Remember what search on the internet was like before search engine optimization (SEO)? Neither do I. I remember looking for web pages with the Yahoo! Directory, which was essentially a user-curated list of sites taxonomized by subject. I remember using AOL keywords, which took you directly to a given URL from its browser. And I know that search must have existed, because why wouldn’t it?
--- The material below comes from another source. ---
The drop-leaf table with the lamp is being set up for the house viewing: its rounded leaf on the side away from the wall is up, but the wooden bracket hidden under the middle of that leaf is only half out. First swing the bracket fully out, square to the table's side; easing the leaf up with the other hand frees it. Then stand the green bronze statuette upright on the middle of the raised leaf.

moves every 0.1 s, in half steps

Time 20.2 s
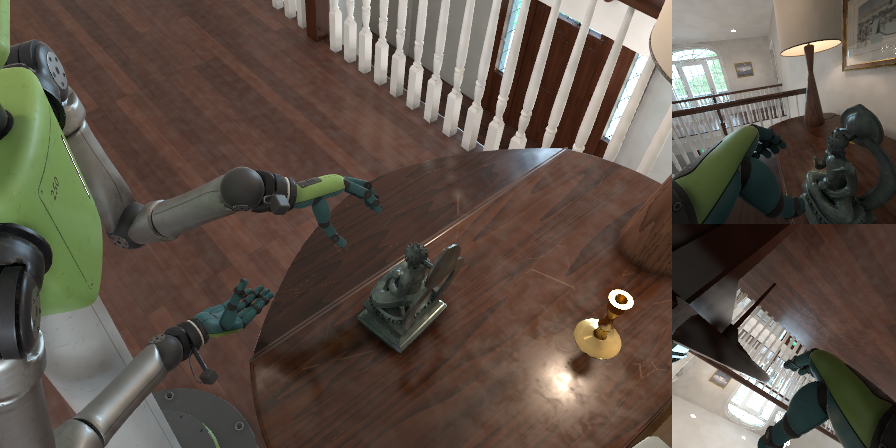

But for the life of me, I cannot remember what things were like before Google destroyed them. SEO was an ever-evolving set of tactics one could use to game Google’s search algorithm and send your content to the top of results, which was why there was a solid five years when a page titled SEXY HAMLET FAST CASH HAMLET NAKED HAMLET NEWS was always guaranteed to be the first thing you saw after searching for “William Shakespeare’s Hamlet.”
Google sort of solved that problem, but only with editorial intervention that defeated the promise of a free and open internet. Today if you Google “Hamlet” you will get Wikipedia’s page first, and then some AI generated foolishness that ends up being useless or misleading half the time, then possibly some sponsored search results inviting you to memorize Hamlet in 30 seconds with the new app everyone is talking about, and then, sandwiched above several trillion SEXY HAMLET results, a few actually legitimate links.
None of this is ever going away, of course. Not even after today, now that a federal court has decided that Google is a monopoly in violation of the Sherman Act. Liberals may be throwing Judge Amit Mehta a victory parade, and the government may very well decide that Google needs to be broken up, but the Enshittified Search Business Model it trailblazed will almost certainly be around well after the sun has burned itself out.
Instead a critique of antitrust capitalism based on predicting the future, however, I’d like to ask a different question: what is antitrust going to do about the last fifteen years?